According to Melchers, she wasn’t able to build a proper defense without evidence of the sums of money and payments the AMF believes are linked to the PokerStars deal. But, even with his “administrative hearings” looking as though they won’t reach a conclusion any time soon, Baazov had remained committed to taking control of Amaya.

But now, according to a recent press release, Baazov doesn’t believe it’s worth pursuing the deal any further, as certain shareholders are asking for too much of a premium on the company’s share price.
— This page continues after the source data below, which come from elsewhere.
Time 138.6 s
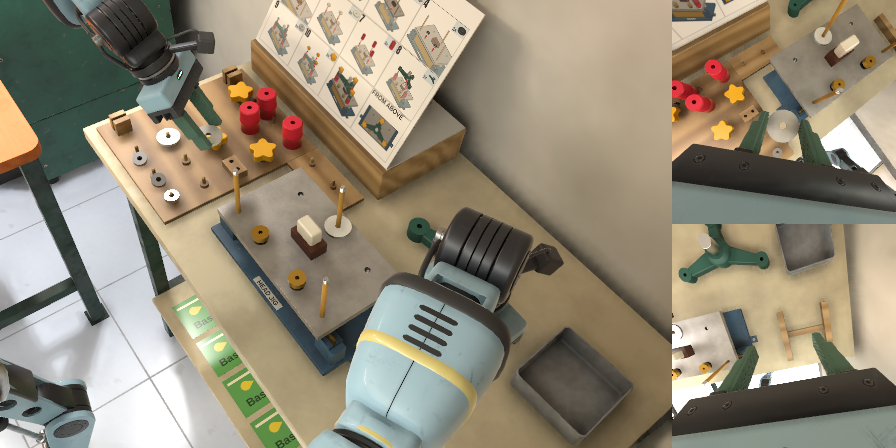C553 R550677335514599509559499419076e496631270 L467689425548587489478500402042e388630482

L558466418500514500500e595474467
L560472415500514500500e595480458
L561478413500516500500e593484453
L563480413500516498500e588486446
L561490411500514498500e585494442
“The best course of action for me and Amaya would be for me to end my attempt to purchase the company,” said Baazov of the end of the offer.

Not a Price Worth Paying

Although his original offer of $24 per share represented a 30 percent premium on Amaya’s price at the time, SpringOwl Asset Management LLC believes Baazov’s bid is still lower than what it should be. Claiming he is “undervaluing” the company, SpringOwl has essentially put the kibosh on any further talks unless the former CEO can up his offer.

But an increased bid is out of the question, says the ex-CEO,  as his backers aren’t willing to pay any more for the online gaming company. Of course, given that this is Baazov’s second attempt to purchase Amaya, another move in the future is never entirely off the table.

For now, though, Amaya will stay under its current ownership and Baazov will have some more time to focus on his legal issues with the AMF, and very possibly with the Securities and Exchange Commission across the border.